The Minister indicated that the fuel import and logistics challenges “have largely arisen from temporary supply chain and procurement pressure affecting procurement cycles and regional logistical dynamics” — following the war conflict in the Gulf region, from which the country relies its supply from.

But as alluded to by Consumer Association of Malawi (CAMA) Executive Director, John Kapito — at an interface engagement with the media recently — fuel is being supplied from the Gulf region but it’s mostly at cash basis in foreign currency.

He alluded to that the government exhausted its Letters of Credit facilities from lending institutions having accumulated over K1.3 trillion debt, which was incurred through losses from subsidised pump prices during the Malawi Congress Party (MCP) administration.

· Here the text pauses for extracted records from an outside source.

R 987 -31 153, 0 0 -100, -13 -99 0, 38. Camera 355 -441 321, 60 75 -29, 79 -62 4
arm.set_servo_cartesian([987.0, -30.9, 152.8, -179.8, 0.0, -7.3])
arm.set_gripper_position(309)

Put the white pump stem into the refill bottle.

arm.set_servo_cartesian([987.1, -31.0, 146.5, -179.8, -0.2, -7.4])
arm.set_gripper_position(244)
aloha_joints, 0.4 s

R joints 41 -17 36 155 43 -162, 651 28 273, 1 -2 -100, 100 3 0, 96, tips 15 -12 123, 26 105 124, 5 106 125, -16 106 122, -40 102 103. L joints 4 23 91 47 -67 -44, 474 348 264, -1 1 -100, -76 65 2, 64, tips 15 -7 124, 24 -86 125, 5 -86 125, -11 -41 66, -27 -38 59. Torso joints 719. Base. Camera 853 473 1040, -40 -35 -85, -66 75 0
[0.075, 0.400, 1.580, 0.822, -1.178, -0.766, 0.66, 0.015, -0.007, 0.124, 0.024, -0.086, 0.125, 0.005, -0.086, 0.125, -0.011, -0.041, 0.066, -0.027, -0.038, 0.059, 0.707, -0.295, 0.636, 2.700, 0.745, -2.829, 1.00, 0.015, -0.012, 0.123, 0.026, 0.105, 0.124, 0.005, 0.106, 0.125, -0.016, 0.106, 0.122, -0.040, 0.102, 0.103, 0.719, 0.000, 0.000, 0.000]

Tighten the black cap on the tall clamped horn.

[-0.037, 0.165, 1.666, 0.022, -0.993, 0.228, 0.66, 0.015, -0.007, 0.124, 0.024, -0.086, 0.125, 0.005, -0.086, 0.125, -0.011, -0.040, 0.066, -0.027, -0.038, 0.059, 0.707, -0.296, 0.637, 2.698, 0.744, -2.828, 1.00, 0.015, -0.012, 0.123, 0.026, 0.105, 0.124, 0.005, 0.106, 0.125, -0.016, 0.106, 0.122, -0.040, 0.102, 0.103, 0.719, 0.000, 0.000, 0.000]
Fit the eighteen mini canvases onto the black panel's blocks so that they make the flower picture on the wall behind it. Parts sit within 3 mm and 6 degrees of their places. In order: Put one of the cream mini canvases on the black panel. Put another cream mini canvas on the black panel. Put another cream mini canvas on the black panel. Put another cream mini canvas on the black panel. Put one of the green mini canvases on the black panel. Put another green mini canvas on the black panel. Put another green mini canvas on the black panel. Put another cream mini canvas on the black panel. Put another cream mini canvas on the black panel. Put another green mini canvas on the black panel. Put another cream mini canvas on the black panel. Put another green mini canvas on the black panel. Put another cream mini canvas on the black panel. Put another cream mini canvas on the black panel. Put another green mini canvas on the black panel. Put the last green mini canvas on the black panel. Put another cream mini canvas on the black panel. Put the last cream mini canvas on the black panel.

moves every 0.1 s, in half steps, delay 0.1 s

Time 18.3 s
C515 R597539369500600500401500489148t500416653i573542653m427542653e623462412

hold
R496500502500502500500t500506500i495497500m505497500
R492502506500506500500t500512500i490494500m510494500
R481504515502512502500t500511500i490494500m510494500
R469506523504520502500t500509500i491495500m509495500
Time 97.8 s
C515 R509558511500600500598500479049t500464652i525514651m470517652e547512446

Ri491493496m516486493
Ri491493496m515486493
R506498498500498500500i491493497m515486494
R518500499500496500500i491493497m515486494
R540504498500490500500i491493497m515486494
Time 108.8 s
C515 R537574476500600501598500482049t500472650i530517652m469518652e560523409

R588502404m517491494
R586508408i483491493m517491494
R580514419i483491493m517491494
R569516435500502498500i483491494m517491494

That debt was then transferred to the consumers by the Democratic Progressive Party (DPP), which was factored in as a levy on pump fuel price, which is indicated as ‘Under-Recovery Charge’ that is at K350 per litre.

Through this levy, and the others; Road Maintenance (K521/ltr), Excise Duty (K279/ltr) Import Duty (K254/ltr), Malawi Rural Electrification Programme (MAREP) at K207/ltr,  Levy and Other Minor Levies (MK737), Price Stabilisation Fund (K154/ltr), and other charges such as Malawi Bureau of Standards (MBS) Cess, carbon tax, distribution fund, thus made the pump price to rocket from K2,500 in September to the current K6,672 per litre for petrol alone.

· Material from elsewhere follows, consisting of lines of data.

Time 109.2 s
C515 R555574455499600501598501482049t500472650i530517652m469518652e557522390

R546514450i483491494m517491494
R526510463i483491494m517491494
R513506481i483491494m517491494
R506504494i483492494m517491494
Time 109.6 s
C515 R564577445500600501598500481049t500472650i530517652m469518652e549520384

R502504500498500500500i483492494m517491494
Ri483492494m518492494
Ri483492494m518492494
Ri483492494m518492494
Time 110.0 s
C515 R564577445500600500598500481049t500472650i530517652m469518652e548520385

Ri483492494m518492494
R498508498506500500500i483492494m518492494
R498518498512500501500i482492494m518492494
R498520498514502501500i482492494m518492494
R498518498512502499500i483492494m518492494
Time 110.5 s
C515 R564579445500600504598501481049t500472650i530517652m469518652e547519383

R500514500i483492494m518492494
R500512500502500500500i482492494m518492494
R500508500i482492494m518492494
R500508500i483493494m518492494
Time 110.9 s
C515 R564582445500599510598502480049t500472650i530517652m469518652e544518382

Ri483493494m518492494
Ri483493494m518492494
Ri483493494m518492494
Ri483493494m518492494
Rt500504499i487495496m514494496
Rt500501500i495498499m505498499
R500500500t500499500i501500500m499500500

Fuel supply crisis reached its peak during the MCP administration, which introduced a government-to-government procurement arrangement to alleviate, that the DPP government discarded by formalising the automatic fuel price mechanism.

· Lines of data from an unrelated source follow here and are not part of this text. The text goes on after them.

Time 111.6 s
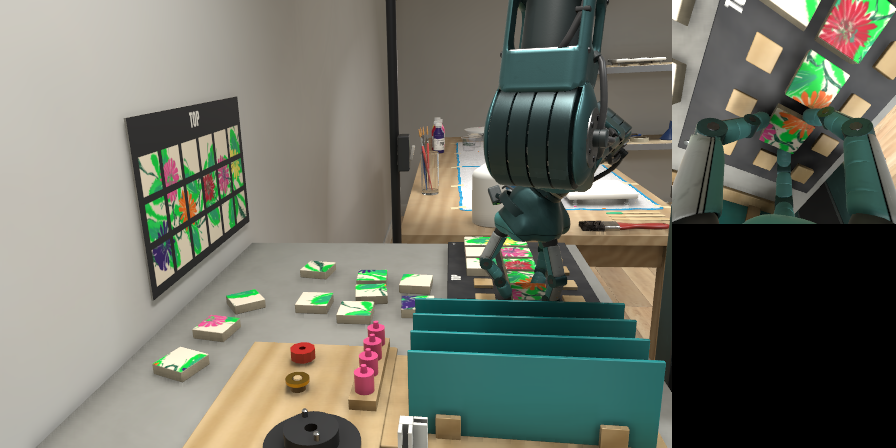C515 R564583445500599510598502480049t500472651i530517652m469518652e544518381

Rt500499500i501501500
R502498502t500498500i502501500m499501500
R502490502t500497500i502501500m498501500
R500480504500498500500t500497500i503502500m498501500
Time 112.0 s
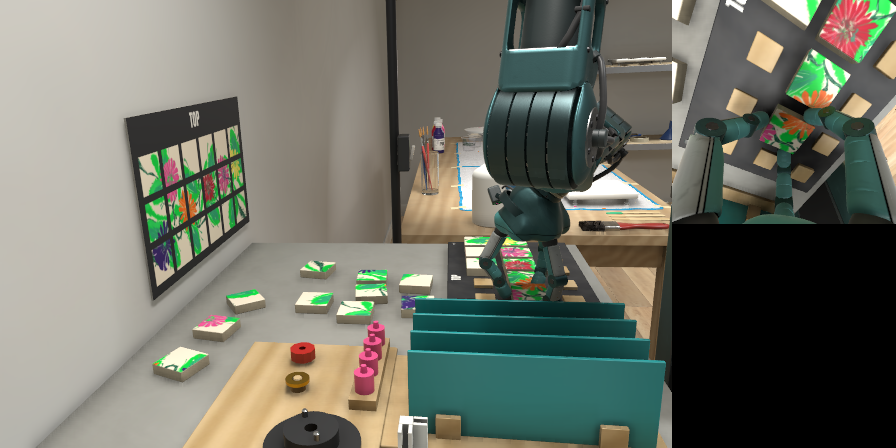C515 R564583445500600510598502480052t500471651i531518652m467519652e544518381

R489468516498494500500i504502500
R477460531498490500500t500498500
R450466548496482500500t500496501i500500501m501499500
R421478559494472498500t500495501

The previous administration the froze automatic fuel price mechanism in order to maintain pump prices, which was cosmetic since the system made the government incur the loss that reached K1.3 trillion — that has since been transferred to the consumer as a levy on the pump price.

Many calls were made by economic analysts including CAMA for the government to enforce the automatic fuel price mechanism instead of cushioning the pump price but since this was ahead of the 2025 General Election, they fell on deaf ears.

When the pump price was revised to K6,672 for petrol (34%) and K6,687 for diesel (35%) in March, the UTM-Party-proposed-that-the-DPP-administration-should-have-cut-down-on-the-cascade-of-domestically-imposed-levies-than-whollesale-increase/.

In its statement on April 1, the UTM maintained that the final pump price is driven not by international oil costs, saying “Malawians are not only paying for a global shock — they are paying for government policy.”

But according to CAMA at the media interface, removing any single levy would yield limited relief unless road levy policy is structurally addressed, giving an example of the road levy that would render the Roads Fund Administration to lose its primary revenue source for road infrastructure maintenance.

Poor roads would increase vehicle operating costs and hinder logistics, and currently the scarce forex is being used up most by car dealers to import spare parts, boosted by continued need to service vehicles due to dilapidated roads.


On MAREP, limited funding would hinder the extension of the grid and maintenance of infrastructure, while debt recovery would put a huge stress on the national budget as the targeted levies provide dedicated project funding.

Removing them would shift the burden to the general budget, which is already strained, or lead to increased debt issuance, while the wholesale removal of levies being suggested on political thinkingwould reduce pump prices in the short term, but it is likely to deteriorate infrastructure quality and hinder electrification progress unless alternative financing is secured.

Our economic sources agree with CAMA that the debt recovery factored in the pump price is necessary but it should have been a “gradual and time-bound recovery plan by stretching the recovery over a longer period with fixed, small annual installments rather than a heavy per-liter charge”.

Arguments in favour of removing the MBS Cess levy include that MBS duplicates quality assurance functions since the imported fuel quality is already regulated by suppliers’ sources, their agents, MERA, and port checks — thus charging a static Cess increases costs with limited incremental benefit.

It is also prone to administrative inefficiency since the Cess collections may not directly link to better quality outcomes but at the same time, the arguments in favour of maintaining the MBS Cess is that it is a regulatory compliance coverage

It ensures that funding for MBS, the national body established in 1972 by an Act of Parliament (Cap 51:02) to promote standardisation and quality assurance across the country, needs to continue its oversight of sampling and inspections not just for petroleum — since it helps safeguard against sub-standard or unsafe products entering the market.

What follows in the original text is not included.